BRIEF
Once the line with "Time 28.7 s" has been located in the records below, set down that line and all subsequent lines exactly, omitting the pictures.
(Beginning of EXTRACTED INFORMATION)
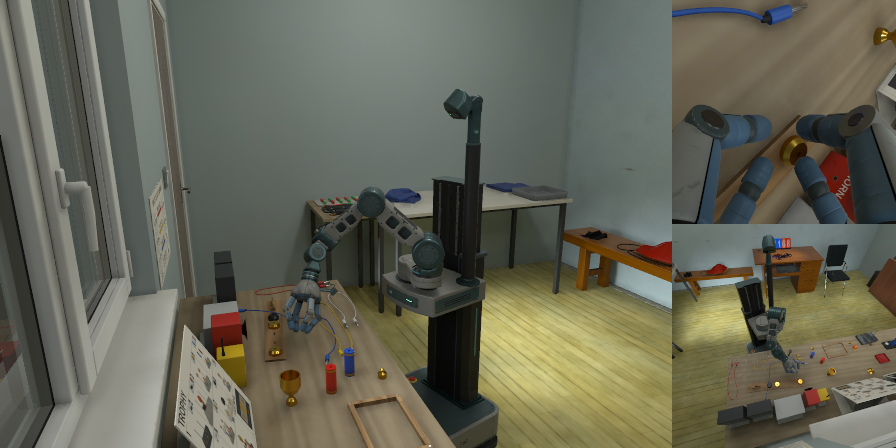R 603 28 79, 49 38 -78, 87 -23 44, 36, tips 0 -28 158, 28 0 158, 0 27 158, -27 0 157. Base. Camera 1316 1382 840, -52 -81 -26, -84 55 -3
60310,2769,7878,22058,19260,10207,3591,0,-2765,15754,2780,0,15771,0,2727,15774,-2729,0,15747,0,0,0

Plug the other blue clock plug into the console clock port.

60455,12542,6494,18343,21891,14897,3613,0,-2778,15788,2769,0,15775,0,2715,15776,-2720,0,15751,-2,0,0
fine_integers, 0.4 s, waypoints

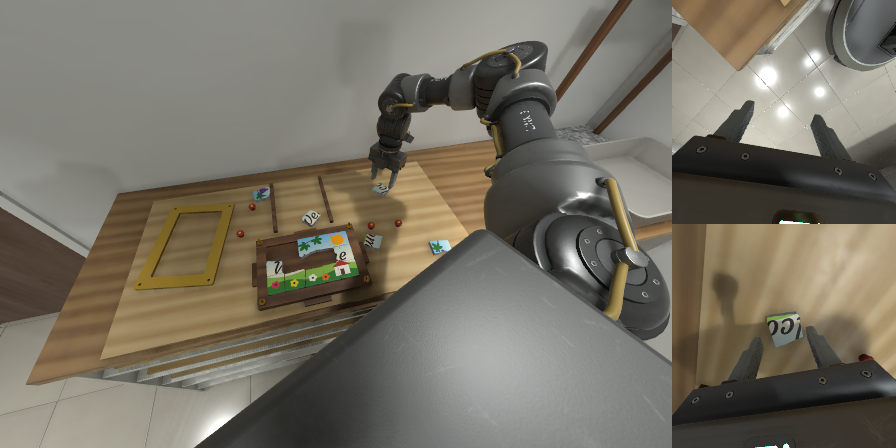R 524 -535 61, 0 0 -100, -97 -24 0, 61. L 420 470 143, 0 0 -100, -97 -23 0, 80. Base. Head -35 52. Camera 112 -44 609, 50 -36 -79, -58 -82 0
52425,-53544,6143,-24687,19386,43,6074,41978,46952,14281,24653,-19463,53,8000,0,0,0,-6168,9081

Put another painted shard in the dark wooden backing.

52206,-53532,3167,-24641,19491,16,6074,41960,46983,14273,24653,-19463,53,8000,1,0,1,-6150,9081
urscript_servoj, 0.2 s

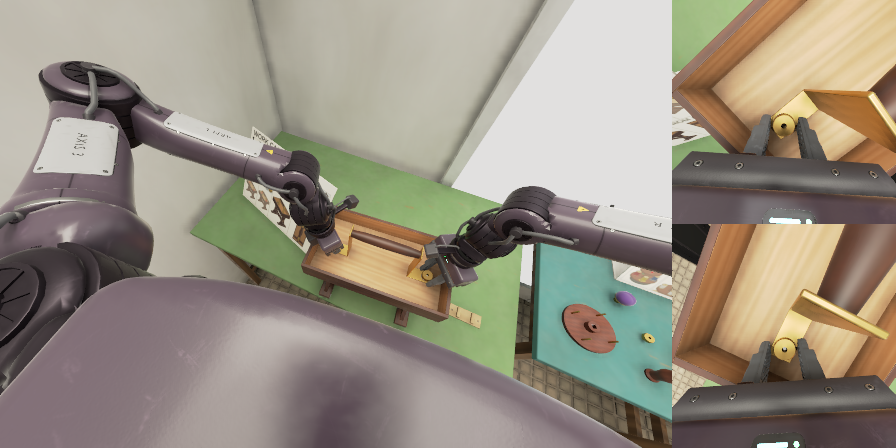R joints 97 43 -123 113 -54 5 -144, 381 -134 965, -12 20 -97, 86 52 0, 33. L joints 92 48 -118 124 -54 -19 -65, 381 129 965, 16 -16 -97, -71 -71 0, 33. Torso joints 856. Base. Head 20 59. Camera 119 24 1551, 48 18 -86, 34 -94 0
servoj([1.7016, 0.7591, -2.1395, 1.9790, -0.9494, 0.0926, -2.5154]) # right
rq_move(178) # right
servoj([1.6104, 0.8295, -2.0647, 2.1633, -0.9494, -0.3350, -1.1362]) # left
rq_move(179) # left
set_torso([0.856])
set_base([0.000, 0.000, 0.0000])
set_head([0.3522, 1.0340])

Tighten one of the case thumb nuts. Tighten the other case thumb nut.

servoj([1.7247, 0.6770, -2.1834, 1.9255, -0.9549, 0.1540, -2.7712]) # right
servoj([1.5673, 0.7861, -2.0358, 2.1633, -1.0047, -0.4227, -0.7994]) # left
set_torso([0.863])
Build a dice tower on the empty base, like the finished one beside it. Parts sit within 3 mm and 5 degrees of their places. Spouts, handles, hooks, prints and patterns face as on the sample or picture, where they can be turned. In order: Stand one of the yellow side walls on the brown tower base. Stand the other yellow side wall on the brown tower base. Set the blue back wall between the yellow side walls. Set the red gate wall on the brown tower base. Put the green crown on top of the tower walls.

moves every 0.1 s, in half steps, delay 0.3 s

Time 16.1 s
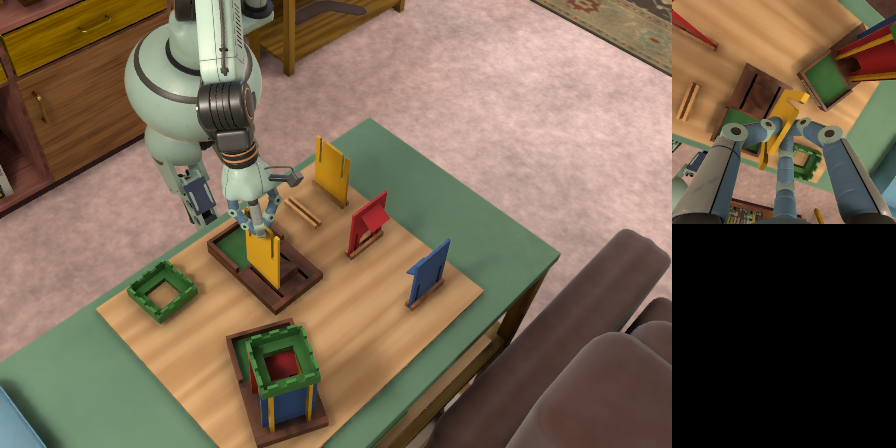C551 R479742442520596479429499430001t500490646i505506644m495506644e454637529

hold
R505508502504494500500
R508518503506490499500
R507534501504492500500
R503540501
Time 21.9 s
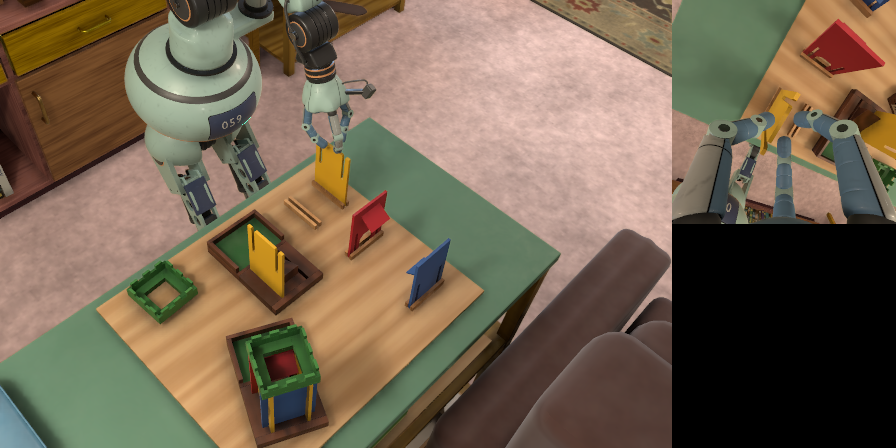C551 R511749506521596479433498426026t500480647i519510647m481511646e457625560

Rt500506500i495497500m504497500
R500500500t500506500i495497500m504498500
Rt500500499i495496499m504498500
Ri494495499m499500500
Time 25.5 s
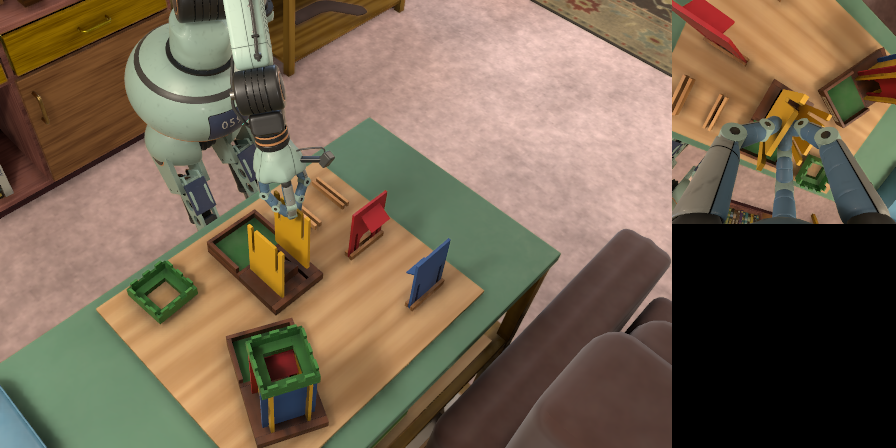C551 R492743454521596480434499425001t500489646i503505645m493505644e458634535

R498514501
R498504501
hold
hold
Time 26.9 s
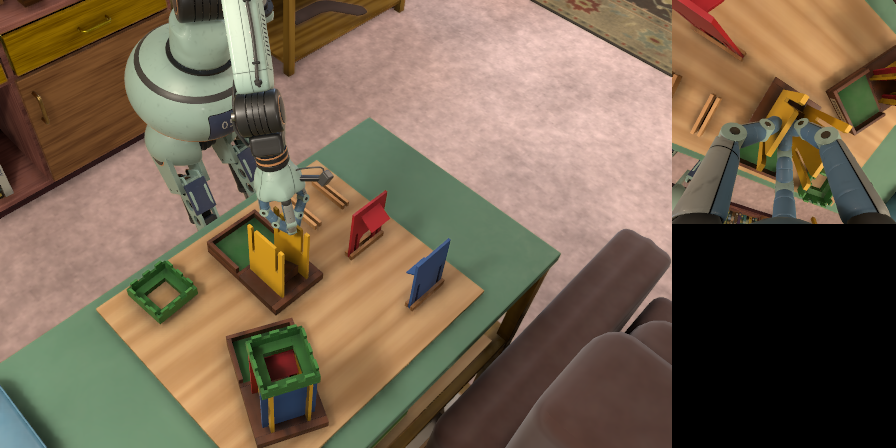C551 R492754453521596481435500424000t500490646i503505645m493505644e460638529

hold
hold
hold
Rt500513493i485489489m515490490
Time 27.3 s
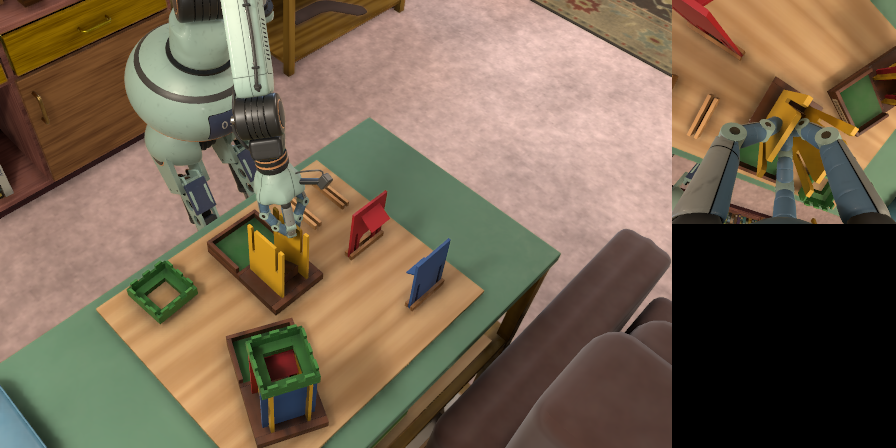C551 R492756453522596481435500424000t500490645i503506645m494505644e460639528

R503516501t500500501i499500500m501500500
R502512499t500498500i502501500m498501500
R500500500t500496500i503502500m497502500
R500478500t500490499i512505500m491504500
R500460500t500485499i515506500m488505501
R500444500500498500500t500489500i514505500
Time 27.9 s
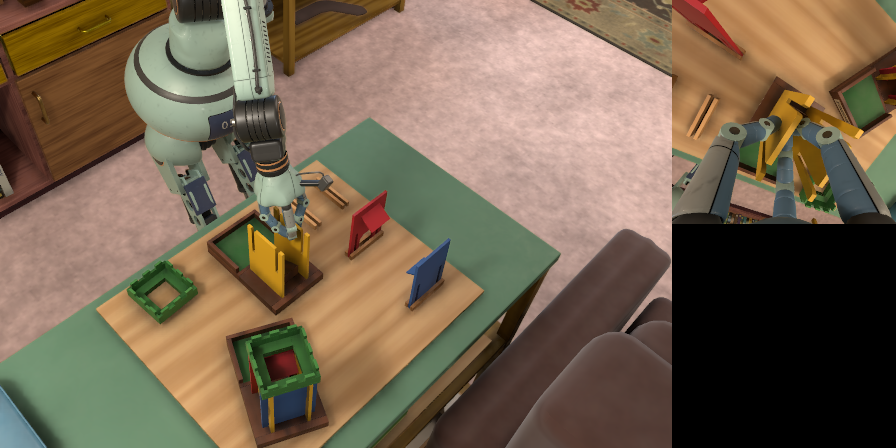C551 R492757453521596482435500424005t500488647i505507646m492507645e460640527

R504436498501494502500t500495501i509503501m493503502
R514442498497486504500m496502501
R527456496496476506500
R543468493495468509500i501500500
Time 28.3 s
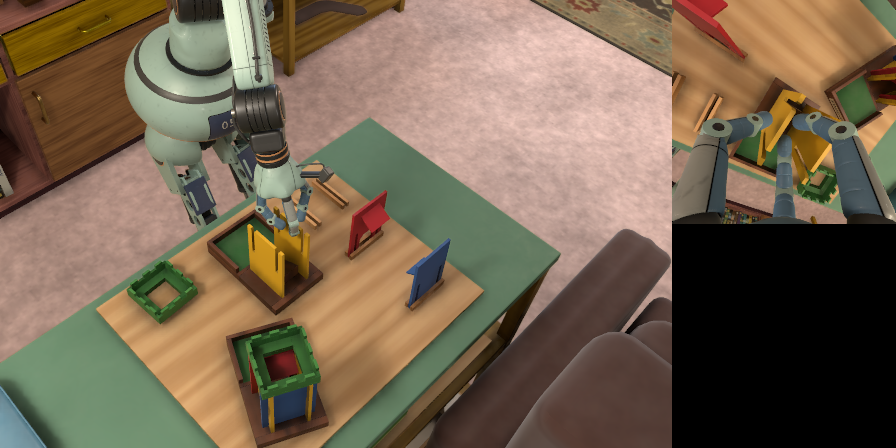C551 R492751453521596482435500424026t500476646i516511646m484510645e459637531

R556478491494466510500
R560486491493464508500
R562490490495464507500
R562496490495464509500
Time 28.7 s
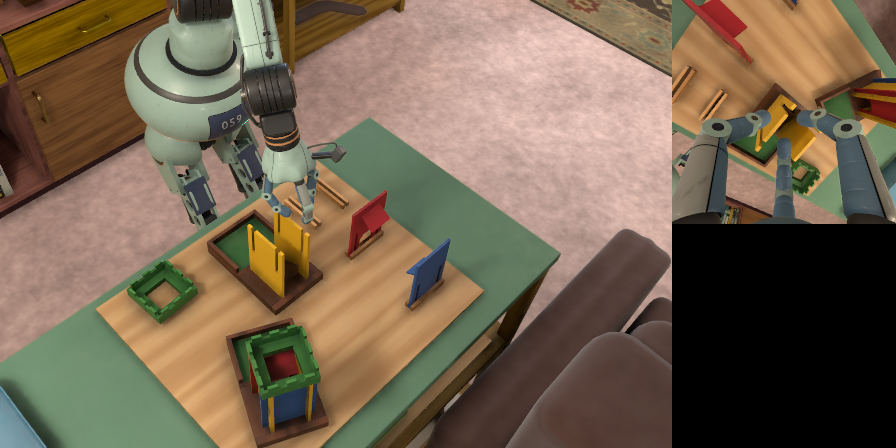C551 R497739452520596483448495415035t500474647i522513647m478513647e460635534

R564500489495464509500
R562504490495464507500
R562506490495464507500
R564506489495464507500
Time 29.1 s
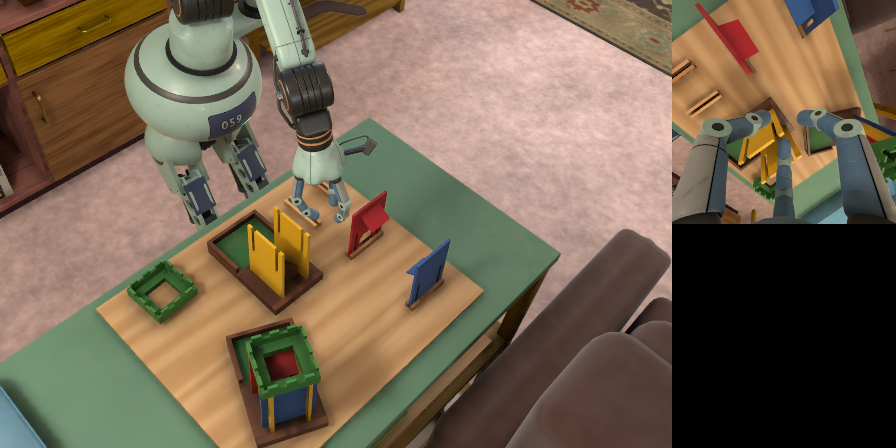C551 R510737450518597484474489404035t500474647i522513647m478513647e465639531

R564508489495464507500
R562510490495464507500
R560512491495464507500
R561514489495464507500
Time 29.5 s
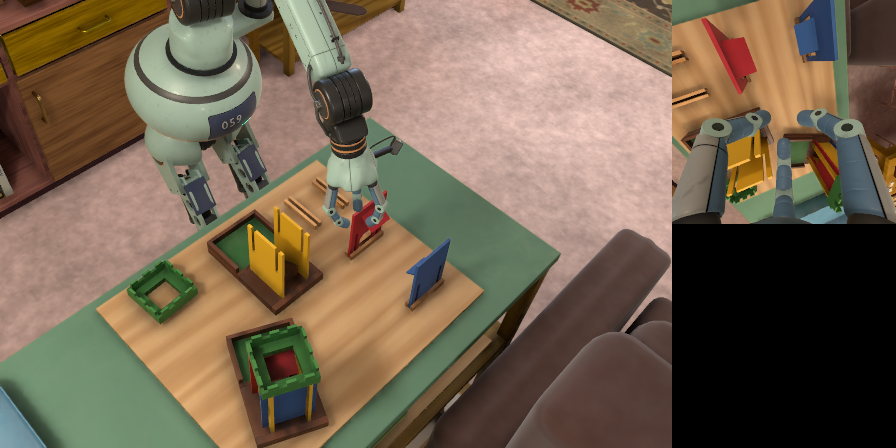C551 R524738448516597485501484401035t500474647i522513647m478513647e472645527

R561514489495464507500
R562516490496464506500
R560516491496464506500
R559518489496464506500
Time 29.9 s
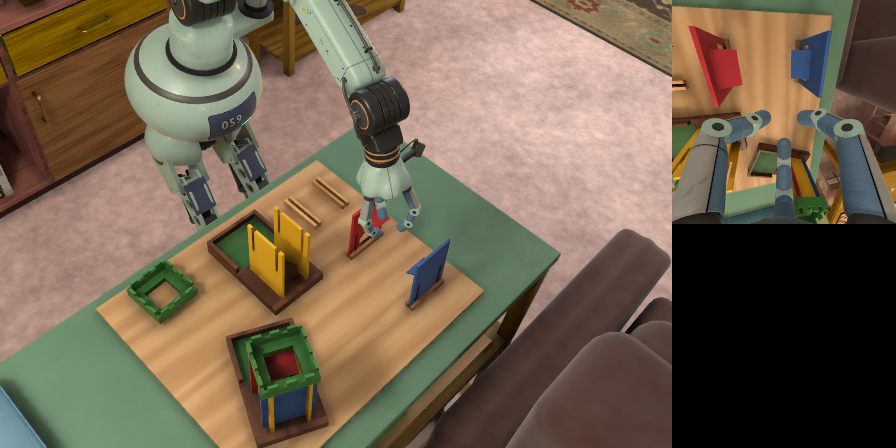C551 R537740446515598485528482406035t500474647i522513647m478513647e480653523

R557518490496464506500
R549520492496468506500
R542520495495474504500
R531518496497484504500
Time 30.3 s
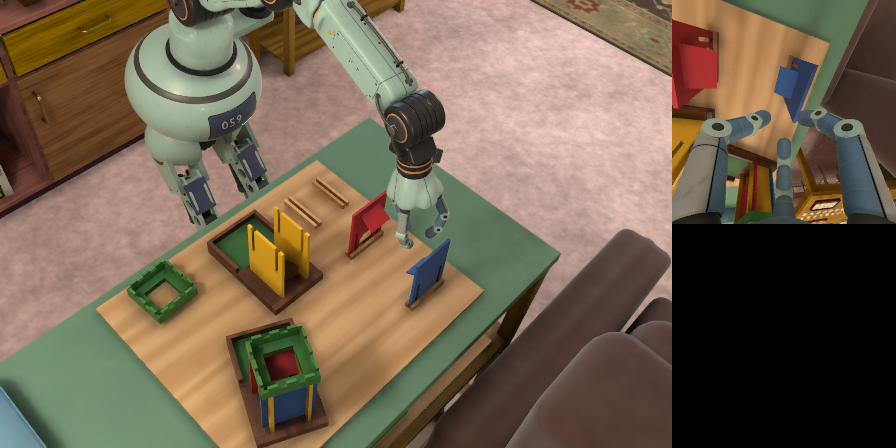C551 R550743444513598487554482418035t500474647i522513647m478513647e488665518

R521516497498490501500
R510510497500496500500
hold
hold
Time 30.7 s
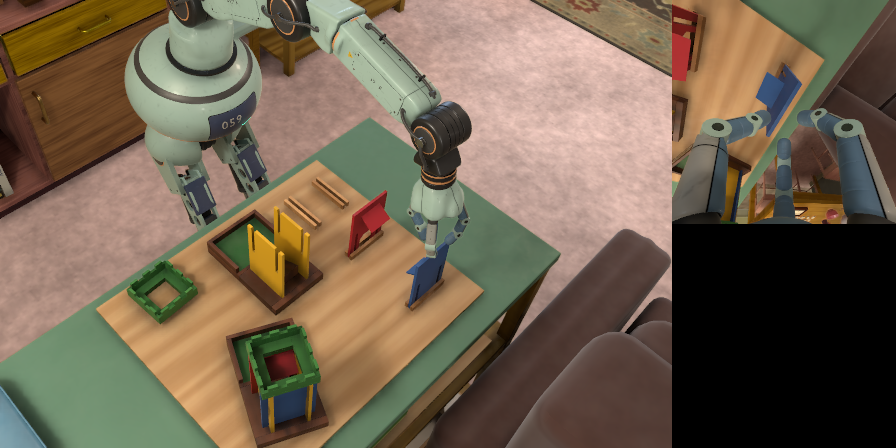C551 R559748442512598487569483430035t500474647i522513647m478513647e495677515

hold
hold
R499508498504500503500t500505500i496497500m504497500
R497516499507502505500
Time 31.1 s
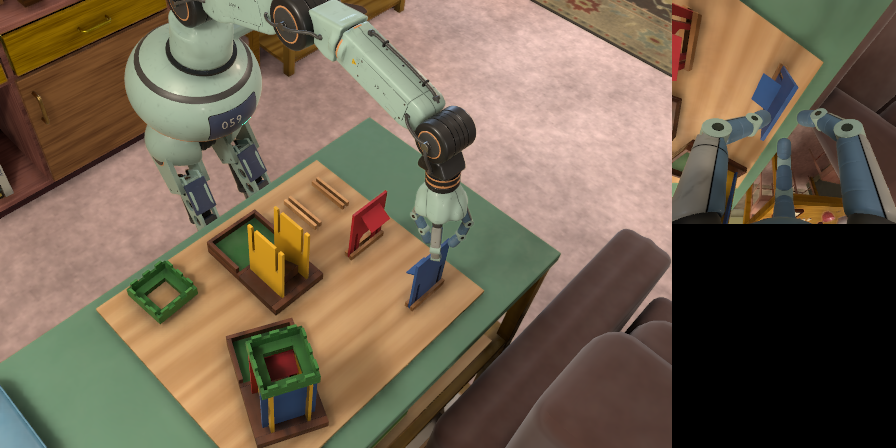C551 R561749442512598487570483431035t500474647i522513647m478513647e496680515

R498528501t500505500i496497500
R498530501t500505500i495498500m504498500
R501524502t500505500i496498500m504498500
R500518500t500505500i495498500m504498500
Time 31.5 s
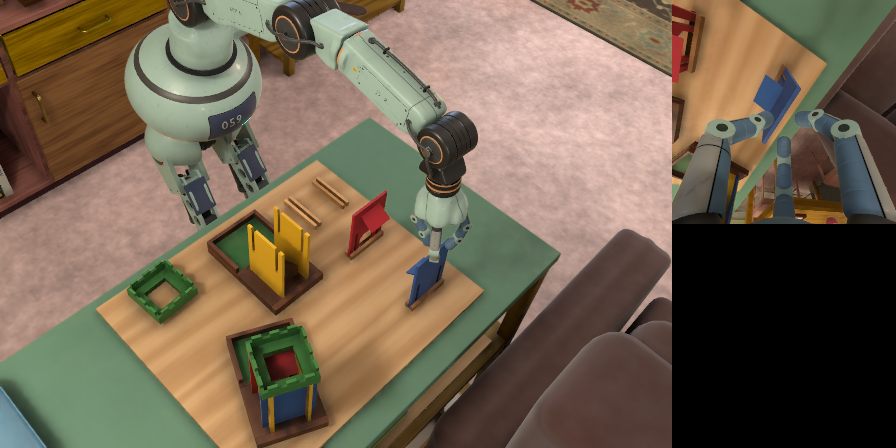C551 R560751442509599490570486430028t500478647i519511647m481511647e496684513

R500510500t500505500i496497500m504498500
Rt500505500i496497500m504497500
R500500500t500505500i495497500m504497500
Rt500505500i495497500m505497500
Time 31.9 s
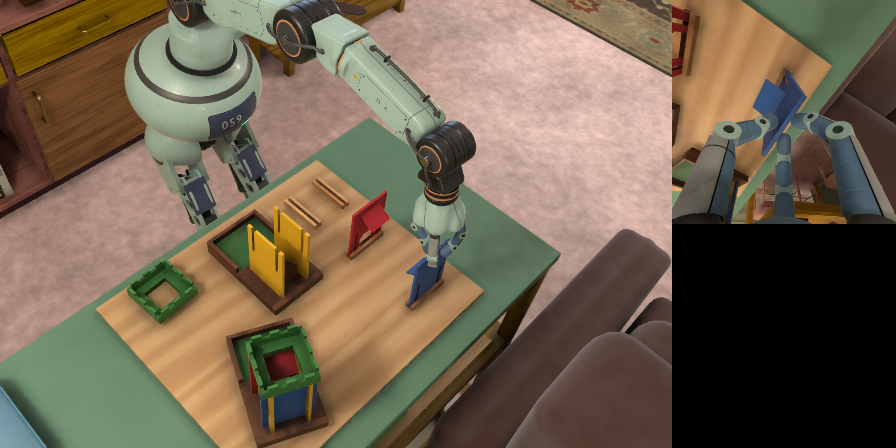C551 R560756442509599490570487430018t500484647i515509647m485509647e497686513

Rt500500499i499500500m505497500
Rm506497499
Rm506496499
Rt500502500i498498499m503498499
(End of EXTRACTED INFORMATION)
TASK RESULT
Time 28.7 s
C551 R497739452520596483448495415035t500474647i522513647m478513647e460635534

R564500489495464509500
R562504490495464507500
R562506490495464507500
R564506489495464507500
Time 29.1 s
C551 R510737450518597484474489404035t500474647i522513647m478513647e465639531

R564508489495464507500
R562510490495464507500
R560512491495464507500
R561514489495464507500
Time 29.5 s
C551 R524738448516597485501484401035t500474647i522513647m478513647e472645527

R561514489495464507500
R562516490496464506500
R560516491496464506500
R559518489496464506500
Time 29.9 s
C551 R537740446515598485528482406035t500474647i522513647m478513647e480653523

R557518490496464506500
R549520492496468506500
R542520495495474504500
R531518496497484504500
Time 30.3 s
C551 R550743444513598487554482418035t500474647i522513647m478513647e488665518

R521516497498490501500
R510510497500496500500
hold
hold
Time 30.7 s
C551 R559748442512598487569483430035t500474647i522513647m478513647e495677515

hold
hold
R499508498504500503500t500505500i496497500m504497500
R497516499507502505500
Time 31.1 s
C551 R561749442512598487570483431035t500474647i522513647m478513647e496680515

R498528501t500505500i496497500
R498530501t500505500i495498500m504498500
R501524502t500505500i496498500m504498500
R500518500t500505500i495498500m504498500
Time 31.5 s
C551 R560751442509599490570486430028t500478647i519511647m481511647e496684513

R500510500t500505500i496497500m504498500
Rt500505500i496497500m504497500
R500500500t500505500i495497500m504497500
Rt500505500i495497500m505497500
Time 31.9 s
C551 R560756442509599490570487430018t500484647i515509647m485509647e497686513

Rt500500499i499500500m505497500
Rm506497499
Rm506496499
Rt500502500i498498499m503498499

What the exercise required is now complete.